Ketika Warung Pecel Lele Bertemu Streetwear: Cara Jakarta Merayakan Budayanya Sendiri

M. Reza Sulaiman Suara.Com
Rabu, 29 Oktober 2025 | 06:05 WIB
Ketika Warung Pecel Lele Bertemu Streetwear: Cara Jakarta Merayakan Budayanya Sendiri
Carhartt Work In Progress jadi toko fesyen yang menjelma jadi titik temu budaya. (dok.
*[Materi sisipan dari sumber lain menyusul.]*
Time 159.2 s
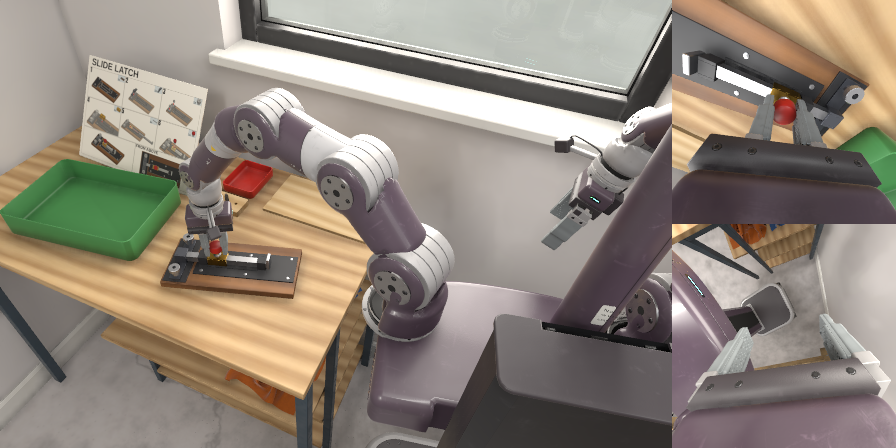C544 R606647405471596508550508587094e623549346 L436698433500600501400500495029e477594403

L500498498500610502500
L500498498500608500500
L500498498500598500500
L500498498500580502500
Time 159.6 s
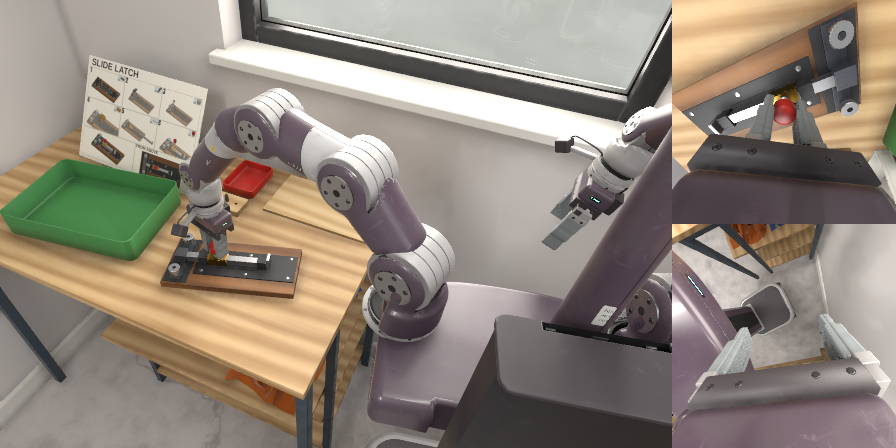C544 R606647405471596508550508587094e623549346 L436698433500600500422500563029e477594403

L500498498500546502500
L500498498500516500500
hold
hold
Carhartt)
Baca 10 detik
  • Jakarta tak pernah berhenti bereksperimen: dari ruang musik independen, galeri seni kontemporer, hingga toko fesyen yang menjelma jadi titik temu budaya.

Suara.com - Di tengah hiruk pikuk lalu lintas dan ritme hidup yang kian cepat, Jakarta selalu punya cara unik untuk merayakan dirinya. Kota ini tak pernah berhenti bereksperimen: dari ruang musik independen, galeri seni kontemporer, hingga toko fesyen yang menjelma jadi titik temu budaya.
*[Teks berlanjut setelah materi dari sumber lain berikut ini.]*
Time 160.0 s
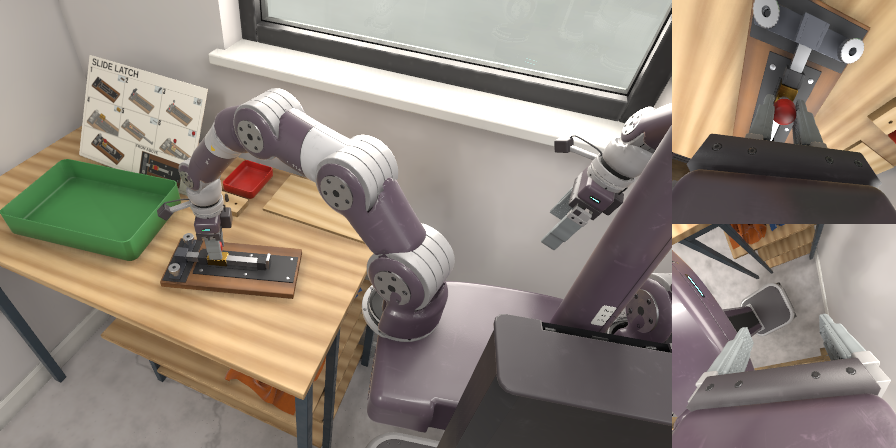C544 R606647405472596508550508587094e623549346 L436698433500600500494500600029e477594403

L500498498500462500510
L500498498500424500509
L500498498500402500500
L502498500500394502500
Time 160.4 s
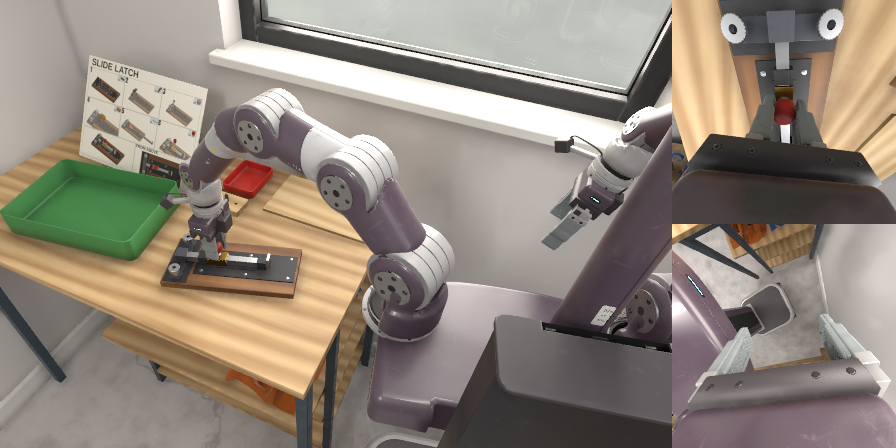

Kini, satu nama global ikut membaca denyut itu, Carhartt Work In Progress (WIP), dengan membuka gerai utamanya di Plaza Senayan, sekaligus membawa pendekatan baru terhadap cara sebuah brand berinteraksi dengan masyarakat urban.

Beberapa tahun terakhir, wajah Jakarta memang berubah. Di antara mural, kedai kopi, dan dentuman musik dari kolektif lokal, terbentuk ruang sosial baru di mana fesyen, musik, dan seni berjalan beriringan.

Kehadiran Carhartt WIP di kota ini menjadi semacam penegasan bahwa lanskap kreatif Jakarta sudah cukup matang untuk berbicara dengan bahasa global, tanpa kehilangan identitas lokalnya.

Ruang Baru untuk Budaya Urban

Gerai baru Carhartt WIP seluas 121 meter persegi ini dirancang oleh Salomée Faeh bersama studio arsitektur Andrea Caputo dari Milan. Hasilnya bukan sekadar toko, melainkan ruang yang menyatukan warisan workwear yang tangguh dengan estetika industrial modern.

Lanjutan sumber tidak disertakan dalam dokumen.